On April 10th The Event Horizon Telescope Collaborative released an image so exciting that I, like my parents with the Moon landing, will remember where I was and what I was doing when I saw it – which happened to be on my partner’s stationary bike in our garage watching the YouTube broadcast on my smartphone.
The image that popped up on the screen before me was a ring of orange hues, weighted and thicker towards the bottom left. A dark, gaping, empty, expanse of black sat inside the ring. I was looking at a black hole and the shadow its event horizon. The orange hues were ionized gasses dizzyingly swirling around it at speeds a fraction of the speed of light; sending out their blazingly hot swansong before crossing a frontier into an area of space so unknown we can only conjecture at what is behind the veil of the event horizon.
The light from that gas travelled incredible distances of time and space before reaching not our eyes, but a group of radio telescopes spanning the globe, interconnected through an ambitious and creative collaborate effort. The end result of which is nothing short of breathtaking.
Being so enthralled in the image, I missed a good portion of what the researchers announced about their findings so far. To get an idea, I turned to the five articles that were published in The Astrophysical Journal Letters and thumbed through them. Between the formulas, diagrams and interpretations, I quickly saw the incredible amount of collaboration and work that went into capturing and processing the images taken between April 4 and 11, 2017. Numerous radio telescopes across the Earth all had to simultaneously have good weather, the petabytes of data that had to be transferred, standardized, aligned and consolidated. New algorithms were created, faster data processing were invented and countless hours spent to produce an image of a dark region in space, the shadow of the black hole, at the centre of M87 that spans 19 to 38 microarcseconds!
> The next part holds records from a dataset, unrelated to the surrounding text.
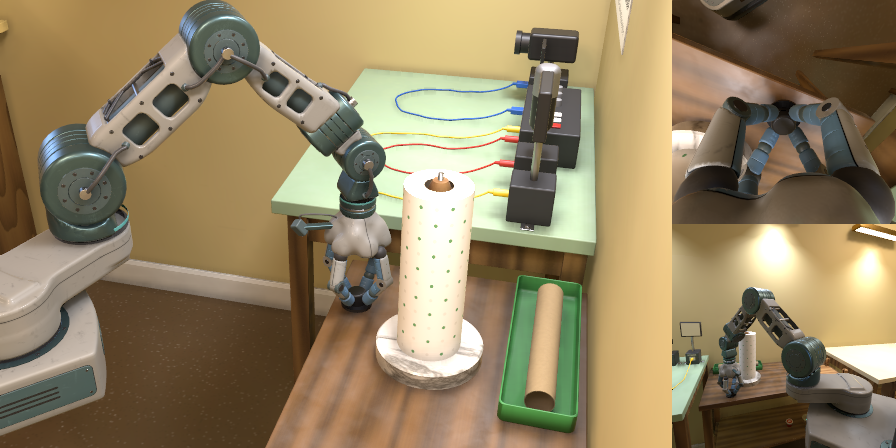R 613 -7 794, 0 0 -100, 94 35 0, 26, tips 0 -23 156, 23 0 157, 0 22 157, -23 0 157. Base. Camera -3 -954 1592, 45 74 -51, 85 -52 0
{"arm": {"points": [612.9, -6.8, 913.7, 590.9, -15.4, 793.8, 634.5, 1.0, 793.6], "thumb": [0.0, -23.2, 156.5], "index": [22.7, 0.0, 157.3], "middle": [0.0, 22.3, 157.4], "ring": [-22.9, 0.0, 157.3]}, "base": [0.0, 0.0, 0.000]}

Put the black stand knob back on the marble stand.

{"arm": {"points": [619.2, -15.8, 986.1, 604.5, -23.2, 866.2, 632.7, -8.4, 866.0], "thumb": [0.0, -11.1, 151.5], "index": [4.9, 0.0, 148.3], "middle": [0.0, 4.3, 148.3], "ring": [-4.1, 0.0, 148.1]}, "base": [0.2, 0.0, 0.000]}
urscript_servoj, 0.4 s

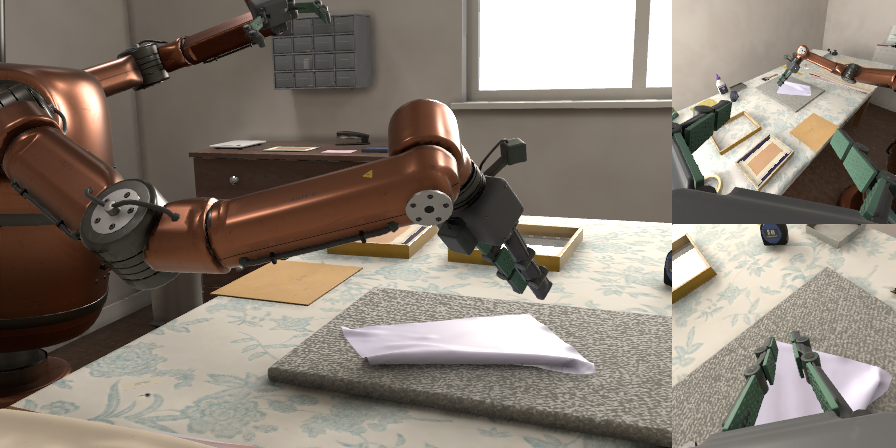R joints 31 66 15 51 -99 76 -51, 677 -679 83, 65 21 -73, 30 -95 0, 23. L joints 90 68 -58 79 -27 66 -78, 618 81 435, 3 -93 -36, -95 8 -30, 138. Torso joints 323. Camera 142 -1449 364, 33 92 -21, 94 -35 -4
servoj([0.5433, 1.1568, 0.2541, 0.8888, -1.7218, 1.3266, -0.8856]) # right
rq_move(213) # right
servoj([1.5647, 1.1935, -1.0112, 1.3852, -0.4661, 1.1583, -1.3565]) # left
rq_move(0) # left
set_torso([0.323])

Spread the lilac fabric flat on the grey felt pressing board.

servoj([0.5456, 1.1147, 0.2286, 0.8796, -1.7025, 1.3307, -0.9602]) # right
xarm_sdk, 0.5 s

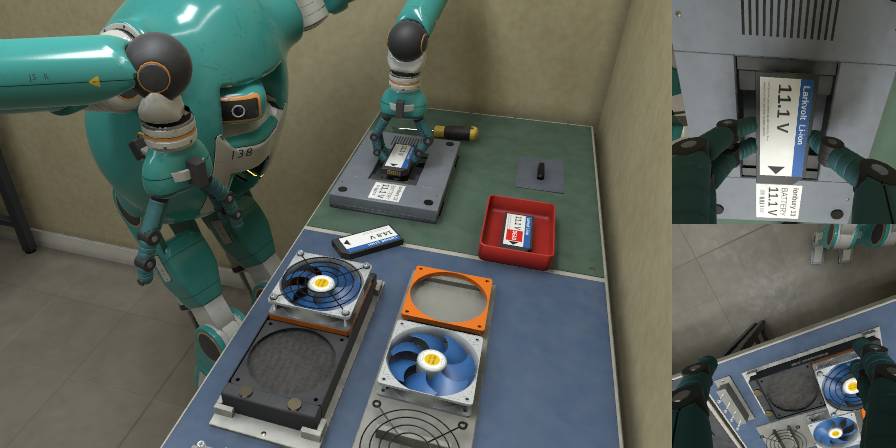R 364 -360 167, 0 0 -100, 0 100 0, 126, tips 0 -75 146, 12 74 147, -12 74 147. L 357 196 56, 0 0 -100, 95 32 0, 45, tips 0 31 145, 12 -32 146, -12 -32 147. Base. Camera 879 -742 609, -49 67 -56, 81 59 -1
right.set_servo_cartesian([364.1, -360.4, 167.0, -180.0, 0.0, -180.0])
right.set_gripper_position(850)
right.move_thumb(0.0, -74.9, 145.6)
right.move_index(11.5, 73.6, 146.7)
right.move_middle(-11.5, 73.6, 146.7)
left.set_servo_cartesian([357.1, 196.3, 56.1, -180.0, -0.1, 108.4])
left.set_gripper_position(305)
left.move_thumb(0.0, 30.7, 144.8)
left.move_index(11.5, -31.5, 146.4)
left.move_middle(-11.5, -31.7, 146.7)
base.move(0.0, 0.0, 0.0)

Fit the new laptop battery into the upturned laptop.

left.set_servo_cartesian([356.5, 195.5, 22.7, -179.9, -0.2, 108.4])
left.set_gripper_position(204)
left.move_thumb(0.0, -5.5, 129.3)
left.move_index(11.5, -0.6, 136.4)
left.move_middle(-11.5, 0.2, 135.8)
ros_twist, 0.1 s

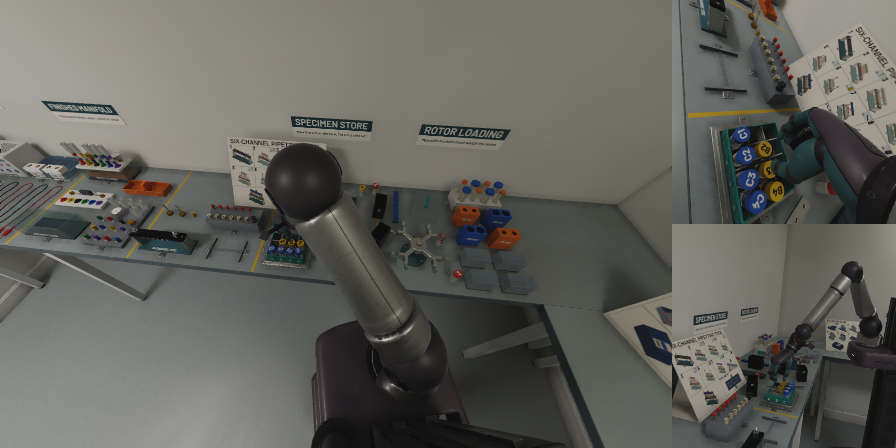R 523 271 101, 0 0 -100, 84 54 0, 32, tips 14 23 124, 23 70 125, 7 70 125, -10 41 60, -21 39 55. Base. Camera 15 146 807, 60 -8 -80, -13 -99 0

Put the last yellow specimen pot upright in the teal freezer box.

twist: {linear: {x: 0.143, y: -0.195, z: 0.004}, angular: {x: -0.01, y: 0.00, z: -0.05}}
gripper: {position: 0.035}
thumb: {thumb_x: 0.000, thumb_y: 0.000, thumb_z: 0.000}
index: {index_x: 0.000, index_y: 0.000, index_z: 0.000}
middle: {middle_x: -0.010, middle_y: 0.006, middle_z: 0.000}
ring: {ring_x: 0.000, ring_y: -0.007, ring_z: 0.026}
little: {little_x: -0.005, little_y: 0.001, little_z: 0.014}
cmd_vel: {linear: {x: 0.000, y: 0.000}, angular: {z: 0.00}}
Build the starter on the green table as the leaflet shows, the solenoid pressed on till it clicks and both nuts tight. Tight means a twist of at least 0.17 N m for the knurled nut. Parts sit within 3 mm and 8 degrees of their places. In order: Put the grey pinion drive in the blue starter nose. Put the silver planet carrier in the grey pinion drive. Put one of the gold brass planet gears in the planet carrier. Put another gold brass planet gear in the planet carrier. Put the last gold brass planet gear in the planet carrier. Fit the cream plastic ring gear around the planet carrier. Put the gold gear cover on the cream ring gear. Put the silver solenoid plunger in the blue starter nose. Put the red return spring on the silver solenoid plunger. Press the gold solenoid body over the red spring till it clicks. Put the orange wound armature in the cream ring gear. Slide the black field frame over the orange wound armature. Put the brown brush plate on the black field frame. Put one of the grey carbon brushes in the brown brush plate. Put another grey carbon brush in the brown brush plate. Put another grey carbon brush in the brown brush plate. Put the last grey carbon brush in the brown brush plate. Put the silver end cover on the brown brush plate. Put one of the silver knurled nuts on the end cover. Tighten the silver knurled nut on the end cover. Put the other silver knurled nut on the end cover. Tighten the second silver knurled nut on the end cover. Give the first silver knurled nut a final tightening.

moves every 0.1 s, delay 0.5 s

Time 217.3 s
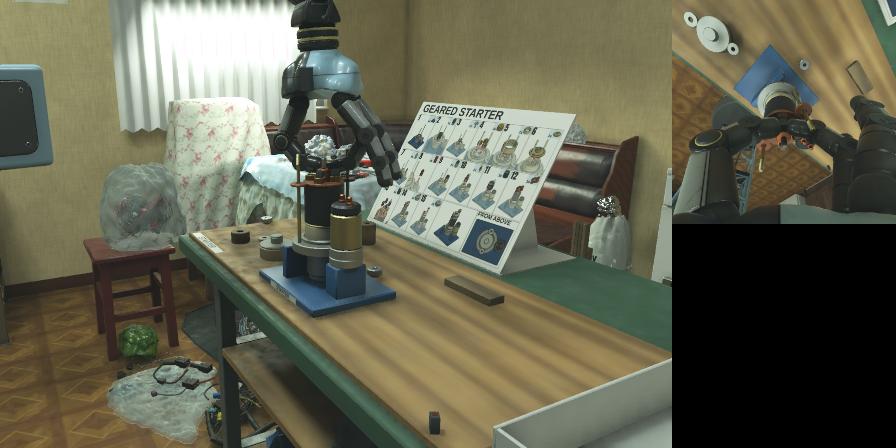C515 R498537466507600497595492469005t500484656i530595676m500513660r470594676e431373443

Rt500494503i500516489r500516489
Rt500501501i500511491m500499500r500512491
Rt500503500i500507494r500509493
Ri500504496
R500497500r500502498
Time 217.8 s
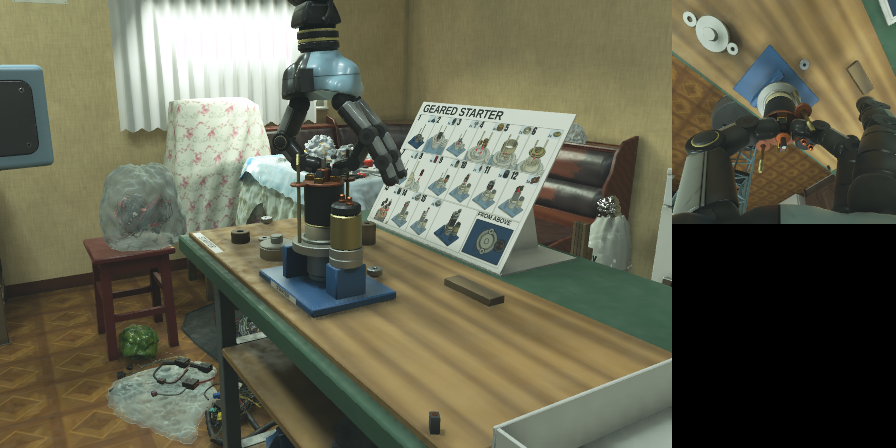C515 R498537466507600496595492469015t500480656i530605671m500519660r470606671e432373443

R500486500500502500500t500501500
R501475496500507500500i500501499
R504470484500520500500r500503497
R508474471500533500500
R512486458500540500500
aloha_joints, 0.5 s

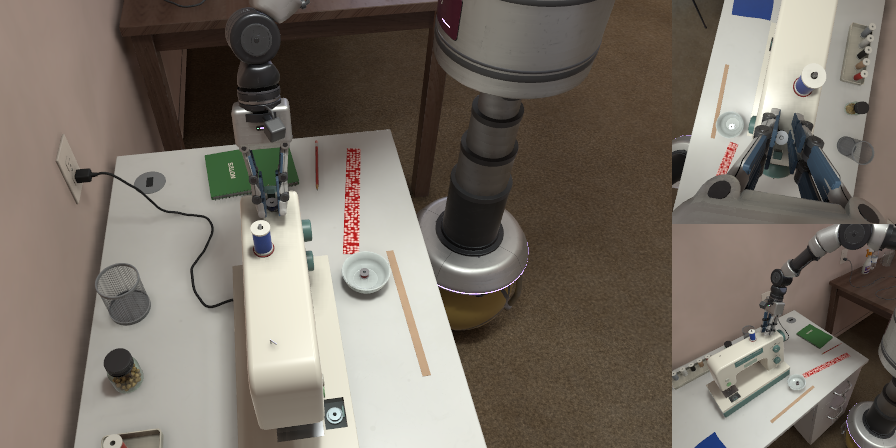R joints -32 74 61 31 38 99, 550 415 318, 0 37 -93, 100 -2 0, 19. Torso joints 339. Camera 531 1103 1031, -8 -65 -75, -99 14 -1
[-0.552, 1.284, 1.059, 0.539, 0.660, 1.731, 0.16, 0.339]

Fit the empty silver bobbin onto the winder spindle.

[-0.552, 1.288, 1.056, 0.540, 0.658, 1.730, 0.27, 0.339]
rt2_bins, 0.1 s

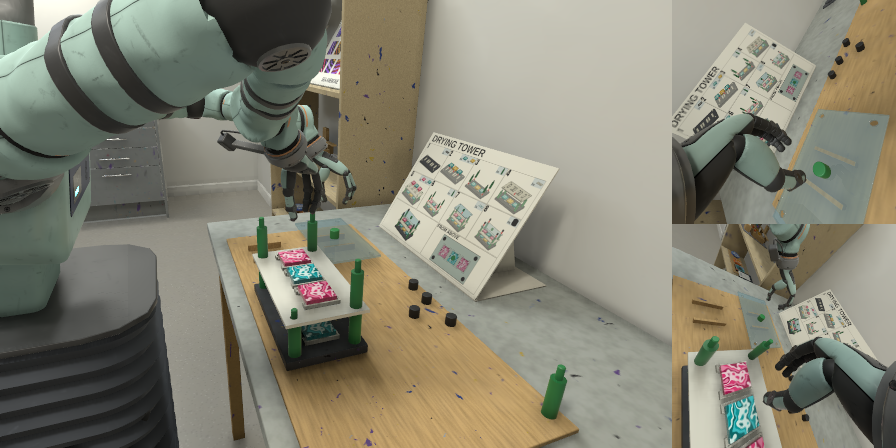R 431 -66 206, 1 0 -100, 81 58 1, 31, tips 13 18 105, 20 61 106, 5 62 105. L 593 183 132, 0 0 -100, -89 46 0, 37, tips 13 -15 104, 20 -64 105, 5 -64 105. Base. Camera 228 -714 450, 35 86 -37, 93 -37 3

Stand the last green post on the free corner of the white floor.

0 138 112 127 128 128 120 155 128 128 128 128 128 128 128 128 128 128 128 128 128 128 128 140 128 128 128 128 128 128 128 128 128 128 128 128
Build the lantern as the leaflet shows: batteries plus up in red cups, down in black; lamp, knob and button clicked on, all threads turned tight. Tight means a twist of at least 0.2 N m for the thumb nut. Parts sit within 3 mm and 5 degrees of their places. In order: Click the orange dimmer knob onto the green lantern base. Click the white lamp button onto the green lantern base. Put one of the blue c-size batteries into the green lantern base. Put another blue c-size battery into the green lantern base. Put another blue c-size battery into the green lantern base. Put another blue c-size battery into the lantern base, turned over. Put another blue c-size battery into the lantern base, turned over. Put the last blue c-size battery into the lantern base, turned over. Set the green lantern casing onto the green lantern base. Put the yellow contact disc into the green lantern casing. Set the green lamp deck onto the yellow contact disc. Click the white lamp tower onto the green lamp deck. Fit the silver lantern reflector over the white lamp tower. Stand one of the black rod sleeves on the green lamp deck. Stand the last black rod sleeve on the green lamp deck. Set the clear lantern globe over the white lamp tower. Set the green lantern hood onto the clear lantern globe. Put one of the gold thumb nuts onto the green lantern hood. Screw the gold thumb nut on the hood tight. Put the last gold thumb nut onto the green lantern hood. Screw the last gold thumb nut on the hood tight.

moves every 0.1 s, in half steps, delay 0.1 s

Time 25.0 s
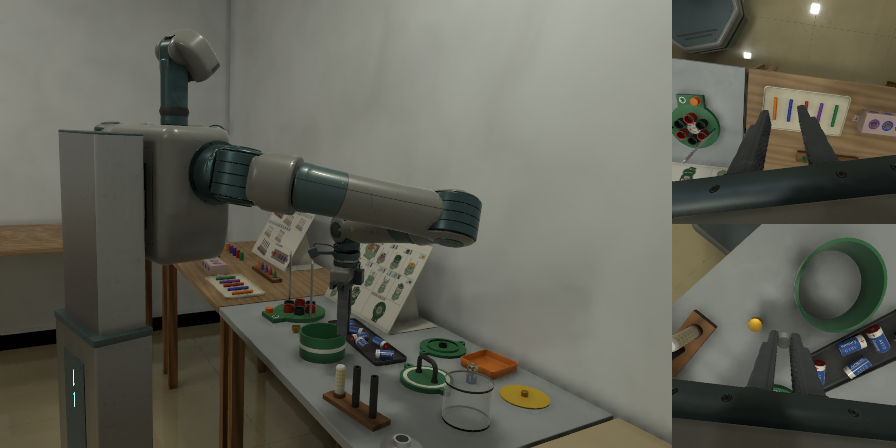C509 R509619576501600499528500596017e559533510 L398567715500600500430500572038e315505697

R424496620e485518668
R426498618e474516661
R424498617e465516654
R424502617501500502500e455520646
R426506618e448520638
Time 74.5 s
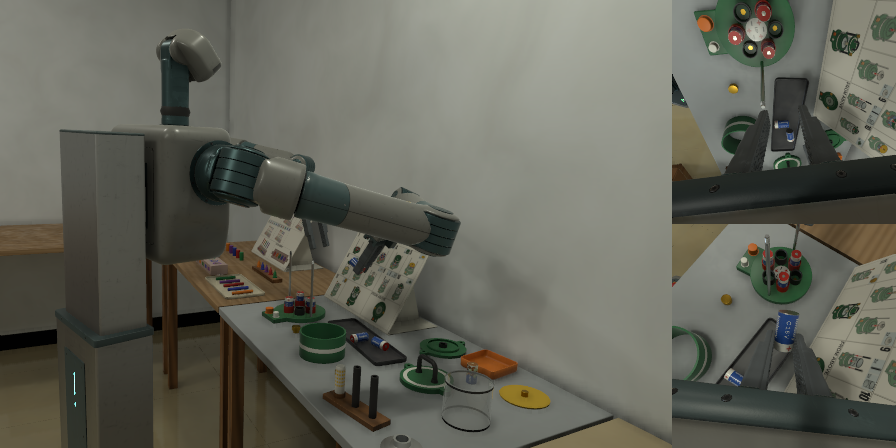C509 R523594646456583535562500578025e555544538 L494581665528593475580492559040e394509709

If you are like me, you want to know how much that is in light years not arcseconds and you’re not worried about the margins of error. Let us have a little fun and work that out for ourselves. We’ll need a few things: the small angle formula, the distance to M87 and a calculator.
The small angle formula (SAF) is: arcseconds = 206,265(diameter of object/ distance to object)
The distance to M87 is about 53.5 million Light Years
Let us take the upper end of the measurement because who really wants a small shadow? 38 microarcseconds become … 3.8 x 10^-5 arcseconds.
We want the diameter of the shadow, that means we rewrite the SAF to become diameter of object = (distance to object x arcseconds)/206,265 then plug in the numbers.
diameter = (53,500,000 x 0.000,038)/206,265
We get around 0.01 light years which we can convert into km by multiplying by 9.5 x 10^12 … and voila! 9.5 x 10^10 km or 95 billion km! Not bad for a shadow.